ドイツでの賃貸において、最も大きなリスクの一つは「貸主や管理会社」です。残念ながら、すべての貸主が誠実であるとも業務遂行能力があるとも限りません。特に法人貸主の場合は、キャパシティー不足の問題が往々にして生じます。
当社では、過去のトラブル事例から、仲介を避けている貸主や管理会社の「ブラックリスト」のような基準を設けています。もちろん、万が一トラブルが起きた際は、お客様の利益を守るため徹底して法的に闘いますが、最初からリスクを回避するに越したことはないからです。
ここでは、契約前に見抜くべき「避けるべき貸主」のサインと、実際に起こり得るトラブル事例を詳しく解説します。
1. 物件管理が杜撰(ずさん)なケース
建物全体の管理状態は、その後の生活の質に直結します。これは個人オーナーだけでなく、管理会社の質にも左右されます。
- 起こり得るトラブル: エレベーターが故障しても数週間放置される、共有部の破損がいつまでも修理されないなど、不便な生活を強いられます。
- 見抜くサイン: 内見の際、専有部だけでなく中庭やゴミ捨て場をチェックしてください。整理整頓が行き届いていない、ゴミが溢れている、掲示板が古い情報ばかりといった物件は、管理体制に問題がある可能性が高いです。
2. 「家賃の競り上げ」を要求してくるケース
「他にも申し込みが多いから、家賃を上乗せしてくれたら審査であなたを優先する」といった持ちかけは非常に危険です。
- 起こり得るトラブル: 本来、家賃は周辺相場(Mietspiegel)との整合性を考慮して設定されるべきものです。その場の交渉で法外に家賃を上げようとする貸主は、法律を軽視しているか、日本人を侮っている証拠です。
- 予見されるリスク: このような貸主は、退去時にも不当な補修費用を請求してくるなど、金銭トラブルに発展する確率が極めて高いと言えます。
3. 契約内容に無関心、または訂正に応じないケース
契約書の不備を指摘しても「直すつもりはない」「読みたくない」といった態度をとる貸主には注意が必要です。

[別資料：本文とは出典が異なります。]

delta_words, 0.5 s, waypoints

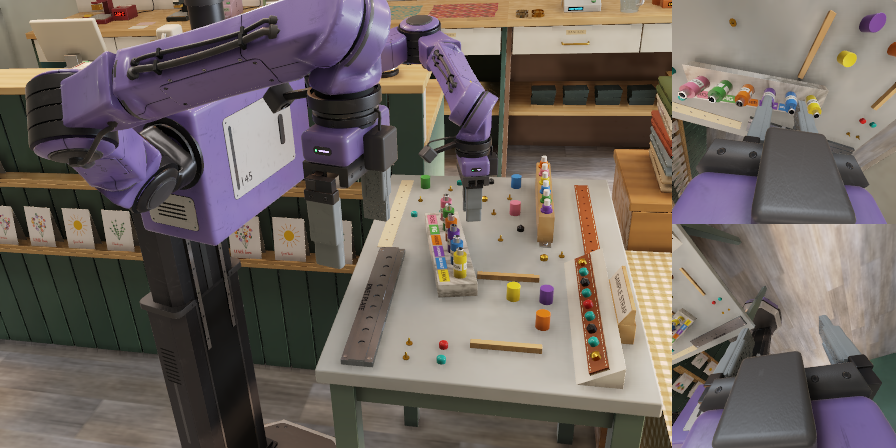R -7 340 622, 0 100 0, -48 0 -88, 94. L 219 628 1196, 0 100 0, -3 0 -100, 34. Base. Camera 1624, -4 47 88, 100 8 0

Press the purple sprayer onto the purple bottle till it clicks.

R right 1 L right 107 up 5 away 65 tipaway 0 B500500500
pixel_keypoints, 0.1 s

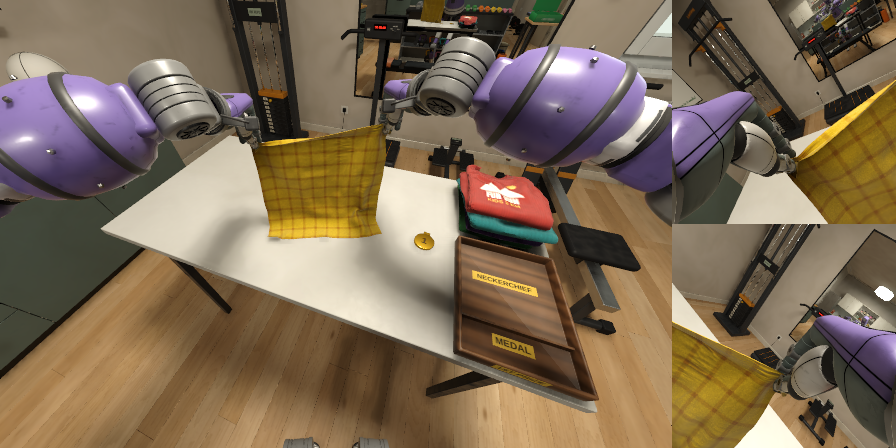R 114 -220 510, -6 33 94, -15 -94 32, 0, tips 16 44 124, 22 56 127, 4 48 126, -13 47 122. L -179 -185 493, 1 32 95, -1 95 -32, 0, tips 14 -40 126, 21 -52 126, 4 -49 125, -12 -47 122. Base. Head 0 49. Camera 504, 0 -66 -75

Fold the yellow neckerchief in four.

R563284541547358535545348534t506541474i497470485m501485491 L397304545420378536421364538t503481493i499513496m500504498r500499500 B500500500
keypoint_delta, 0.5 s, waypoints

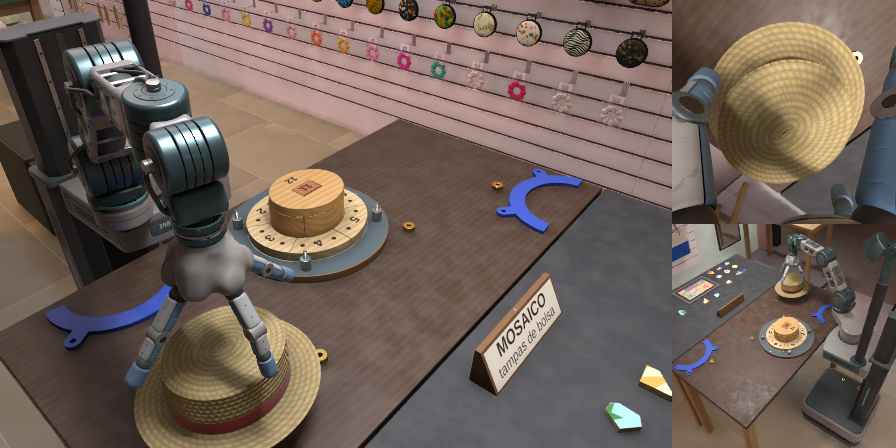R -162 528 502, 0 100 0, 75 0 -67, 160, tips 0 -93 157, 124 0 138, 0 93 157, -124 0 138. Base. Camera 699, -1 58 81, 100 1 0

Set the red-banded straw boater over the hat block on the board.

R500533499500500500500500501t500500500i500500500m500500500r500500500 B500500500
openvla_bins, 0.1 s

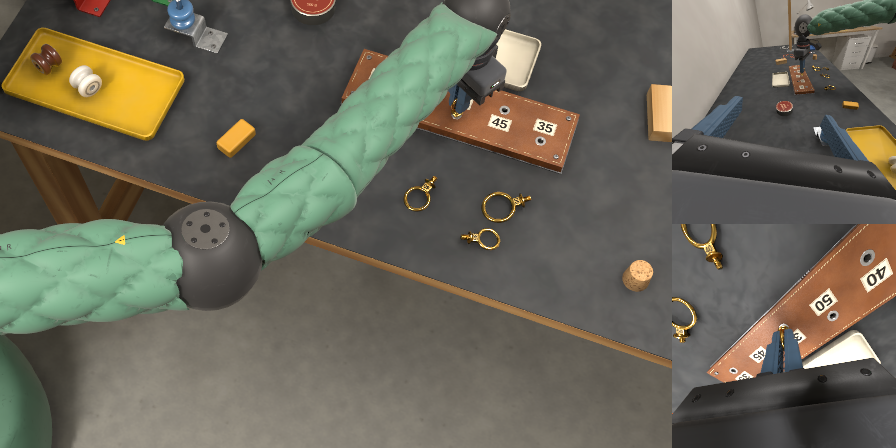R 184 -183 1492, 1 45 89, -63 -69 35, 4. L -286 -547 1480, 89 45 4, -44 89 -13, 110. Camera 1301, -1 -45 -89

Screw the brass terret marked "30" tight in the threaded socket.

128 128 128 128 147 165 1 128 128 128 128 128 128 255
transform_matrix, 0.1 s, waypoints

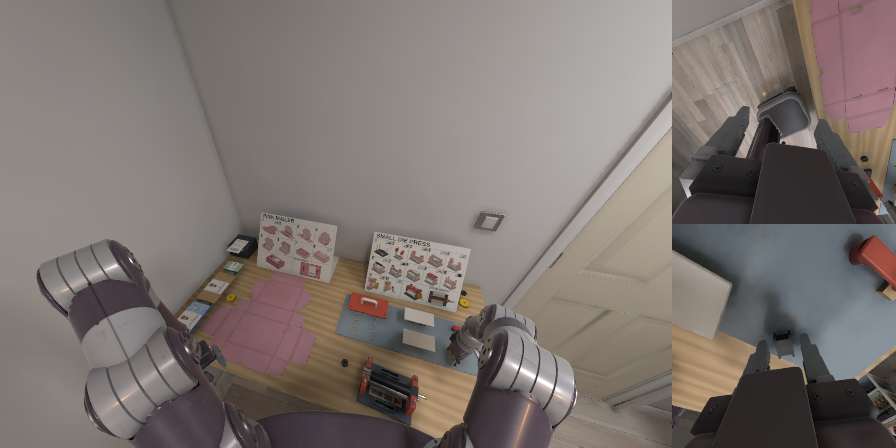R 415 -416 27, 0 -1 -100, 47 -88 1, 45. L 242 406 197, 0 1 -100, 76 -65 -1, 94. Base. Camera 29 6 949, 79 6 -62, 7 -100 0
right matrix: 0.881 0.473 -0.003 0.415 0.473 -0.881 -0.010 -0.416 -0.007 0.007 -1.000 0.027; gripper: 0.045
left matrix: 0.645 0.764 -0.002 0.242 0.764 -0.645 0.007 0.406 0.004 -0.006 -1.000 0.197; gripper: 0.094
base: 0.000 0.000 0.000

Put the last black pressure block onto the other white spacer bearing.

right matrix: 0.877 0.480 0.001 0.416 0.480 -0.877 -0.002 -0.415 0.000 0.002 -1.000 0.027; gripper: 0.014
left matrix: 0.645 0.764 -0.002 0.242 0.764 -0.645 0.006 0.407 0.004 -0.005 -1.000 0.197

- 起こり得るトラブル(キッチンの例): 例えば「キッチンは無償利用だが賃貸物ではない」という条項がある場合、通常は修理負担を明確にするため訂正を申し入れるべきです。しかし、契約にルーズな貸主は「細かいことはいいじゃないか」と流そうとします。
- その後の代償: 実際にオーブンや食洗機が故障すると、貸主は豹変します。契約書を盾に、高額な修理費用をすべて借り手側の負担として押し付けてくるのです。
4. 入居時は適当、退去時は厳格な「後出し」タイプ
内見時や引き渡し時の確認を疎かにし、退去時に牙を剥くタイプです。
- 起こり得るトラブル: 入居時に清掃が行き届いておらず、プロトコール(入居時記録)も用意しないような貸主に限って、退去時には「清掃が不十分だ」「壁を塗り直せ」と、借り手の費用で物件をリフォームしようと画策してきます。
- 自衛のポイント: 引き渡し時にプロトコールを作ろうとしない貸主、あるいは現状の不備を認めようとしない貸主との契約は、極めてハイリスクです。
おわりに
一般の方が内見や数回のメールのやり取りだけで「貸主の人間性」を見抜くのは非常に困難です。しかし、住宅難で借り手は「選んでいただく立場」であるとは言え、安易に借りられる物件に飛びつくことなく、慎重に将来のリスクを予見しながら物件を選びたいものです。
当社では、避けるべき貸主・管理会社の「ブラックリスト」のような基準を設けていますほか、これまでの膨大な取引経験から、お客様に申し込みの取り止めをご提案することもあります。もちろん、ご入居後にトラブルが起きてしまったときには、法律と慣習に基づいて闘いますが、未然に防げるに越したことはないからです。おかしいと思われる予兆には常に注意しております。